Tirando hacia el noreste, a la neblina gris-cenizo que cubre toda la ciudad y esconde la luz del sol, las vistas del Cerro de San Cristóbal le sacaban los colores desde el Parque de las Murallas. Las casitas que se esparcen por las faldas, prácticamente unas encima de otras, maquillan y alegran el paisaje desértico y marrón grisáceo que domina Lima. El efecto difuminado recuerda a los dibujos hechos con tizas de colores sobre el suelo gris de un colegio.

Abrimos el apetito en el Mercado, donde el pescado tenía una pinta buenísima, todos ordenados y frescos; y es que ellos son el ingrediente principal del plato estrella peruano: el ceviche. Y rodeados de tanta comida, nos entraron las ganas de comprobar si la fama de la cocina peruana era la merecida, así que buscamos un restaurante donde comer en la Av. Tacna y nos topamos con uno en el que siendo los únicos extranjeros pudimos dejarnos aconsejar para empezar a deleitarnos con la cocina de aquí.

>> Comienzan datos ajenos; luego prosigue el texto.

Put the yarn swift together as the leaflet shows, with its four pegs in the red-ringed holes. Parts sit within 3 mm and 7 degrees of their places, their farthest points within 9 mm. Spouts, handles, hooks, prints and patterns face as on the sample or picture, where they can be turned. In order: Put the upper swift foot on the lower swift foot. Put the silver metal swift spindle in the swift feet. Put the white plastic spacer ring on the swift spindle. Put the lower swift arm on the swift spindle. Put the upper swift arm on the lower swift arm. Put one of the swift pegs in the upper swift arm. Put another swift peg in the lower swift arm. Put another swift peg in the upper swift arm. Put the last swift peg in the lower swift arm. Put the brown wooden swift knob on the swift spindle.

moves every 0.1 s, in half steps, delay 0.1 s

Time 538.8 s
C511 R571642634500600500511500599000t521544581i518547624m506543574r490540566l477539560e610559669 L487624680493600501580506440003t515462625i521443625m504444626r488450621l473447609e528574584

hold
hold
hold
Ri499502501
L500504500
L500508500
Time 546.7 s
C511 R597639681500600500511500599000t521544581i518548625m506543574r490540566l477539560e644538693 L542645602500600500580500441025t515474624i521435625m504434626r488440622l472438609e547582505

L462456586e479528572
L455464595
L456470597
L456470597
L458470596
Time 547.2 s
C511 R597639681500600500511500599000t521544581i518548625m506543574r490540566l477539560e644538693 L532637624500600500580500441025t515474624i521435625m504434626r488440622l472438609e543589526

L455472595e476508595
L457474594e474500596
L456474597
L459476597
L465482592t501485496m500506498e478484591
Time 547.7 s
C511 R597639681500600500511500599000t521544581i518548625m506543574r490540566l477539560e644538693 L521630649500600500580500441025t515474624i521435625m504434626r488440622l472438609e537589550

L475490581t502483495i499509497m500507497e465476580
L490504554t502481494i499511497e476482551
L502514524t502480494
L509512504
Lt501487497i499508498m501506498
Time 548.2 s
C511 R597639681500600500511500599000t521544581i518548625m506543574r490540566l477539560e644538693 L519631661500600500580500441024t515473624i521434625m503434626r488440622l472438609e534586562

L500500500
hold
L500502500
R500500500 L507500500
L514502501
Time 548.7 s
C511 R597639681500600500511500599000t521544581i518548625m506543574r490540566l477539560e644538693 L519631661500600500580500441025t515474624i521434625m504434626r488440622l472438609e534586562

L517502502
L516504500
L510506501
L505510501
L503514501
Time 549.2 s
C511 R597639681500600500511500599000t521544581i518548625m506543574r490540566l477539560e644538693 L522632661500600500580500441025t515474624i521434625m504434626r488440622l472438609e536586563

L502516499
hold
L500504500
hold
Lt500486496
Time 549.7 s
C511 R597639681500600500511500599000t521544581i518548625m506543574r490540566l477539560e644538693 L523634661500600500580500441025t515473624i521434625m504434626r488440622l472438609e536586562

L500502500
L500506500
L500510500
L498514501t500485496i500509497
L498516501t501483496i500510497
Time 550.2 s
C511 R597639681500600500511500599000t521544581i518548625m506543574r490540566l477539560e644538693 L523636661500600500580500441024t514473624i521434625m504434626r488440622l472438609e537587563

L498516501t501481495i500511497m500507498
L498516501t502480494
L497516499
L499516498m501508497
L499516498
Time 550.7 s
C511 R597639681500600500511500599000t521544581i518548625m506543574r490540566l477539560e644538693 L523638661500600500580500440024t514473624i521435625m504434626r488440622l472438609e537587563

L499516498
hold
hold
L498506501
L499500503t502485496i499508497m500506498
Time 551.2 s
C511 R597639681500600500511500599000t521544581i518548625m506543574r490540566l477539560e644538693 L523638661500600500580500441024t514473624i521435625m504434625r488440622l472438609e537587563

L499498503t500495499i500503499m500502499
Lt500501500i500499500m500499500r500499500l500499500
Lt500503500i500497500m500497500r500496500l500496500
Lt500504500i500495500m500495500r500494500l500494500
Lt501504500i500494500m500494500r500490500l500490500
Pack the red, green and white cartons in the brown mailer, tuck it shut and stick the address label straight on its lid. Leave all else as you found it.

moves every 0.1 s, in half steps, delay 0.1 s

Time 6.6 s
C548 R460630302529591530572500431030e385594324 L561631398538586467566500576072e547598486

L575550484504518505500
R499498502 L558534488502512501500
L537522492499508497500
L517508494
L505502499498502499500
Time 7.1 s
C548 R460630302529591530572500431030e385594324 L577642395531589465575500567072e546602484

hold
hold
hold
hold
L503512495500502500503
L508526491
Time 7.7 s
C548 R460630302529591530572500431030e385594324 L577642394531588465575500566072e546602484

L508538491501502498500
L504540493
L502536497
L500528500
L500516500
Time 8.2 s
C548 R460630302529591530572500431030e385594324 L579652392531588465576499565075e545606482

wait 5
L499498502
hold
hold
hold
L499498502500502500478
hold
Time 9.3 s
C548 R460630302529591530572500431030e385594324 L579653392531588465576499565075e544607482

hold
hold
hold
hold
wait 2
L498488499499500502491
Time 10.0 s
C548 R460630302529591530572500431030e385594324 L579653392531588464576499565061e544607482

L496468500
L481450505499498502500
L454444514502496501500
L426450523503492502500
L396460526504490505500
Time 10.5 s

Por la tarde y ya aprovechando las últimas horas, pues al ser invierno anochece a las 18h, dimos un paseo por Barranco, el barrio bohemio de Lima. Cruzamos el Puente de los Suspiros, lugar predilecto de las jóvenes parejas peruanas para sus encuentros románticos, rodeados de nuevo por el color mostaza-colonial y acabamos el día en el mirador que se abre al océano.

El plan del día siguiente era todo una incógnita, pues queríamos salir hacia Paracas, pero dependíamos de la hora en que llegase el equipaje extraviado. Afortunadamente la mochila llegó a las 8h, cuando ya teníamos todo preparado. Durante estos días, en Perú se celebran las Fiestas Patrias, que aunque realmente son el 28 de julio comienzan la semana previa, así que antes de planificar la mañana, teníamos que comprar los billetes de bus para el siguiente destino. Ya no quedaban buses a Paracas, así que readaptamos la ruta para ir primero a Ica.

Nos despedimos de Lima visitando Miraflores, el barrio rico, buscando al Pichulita de Vargas Llosa por sus calles. La diferencia es tan grande que parece casi una ciudad diferente, más desarrollada pero menos auténtica. Eso sí, las vistas al océano desde el mirador de Larcomar, encima de los acantilados, son solo mejoradas cuando uno se acerca al Parque del Amor, subiendo por la costa.

Una escultura de una pareja de barro en pleno escarceo preside el parque, rodeados de bancos decorados con azulejos de colores a lo Gaudí. Los colores, los versos románticos escritos sobre ellos y la brisa oceánica animaban a quedarse allí más tiempo, pero este apremiaba y tuvimos que buscar el bus que nos llevase a la estación de Soyuz, desde donde saldríamos a Ica, una hora más tarde de lo previsto, pues nos lo habían reservado telefónicamente desde el hostal olvidando informarnos de que además de pagarlo, había que confirmar por Internet.

Pero no hay por qué molestarse. Al fin y al cabo, el tiempo no es tan objetivo como pensamos desde Europa, es una medida más que se adapta según culturas y países. Tomen asiento y sean bienvenidos al Perú.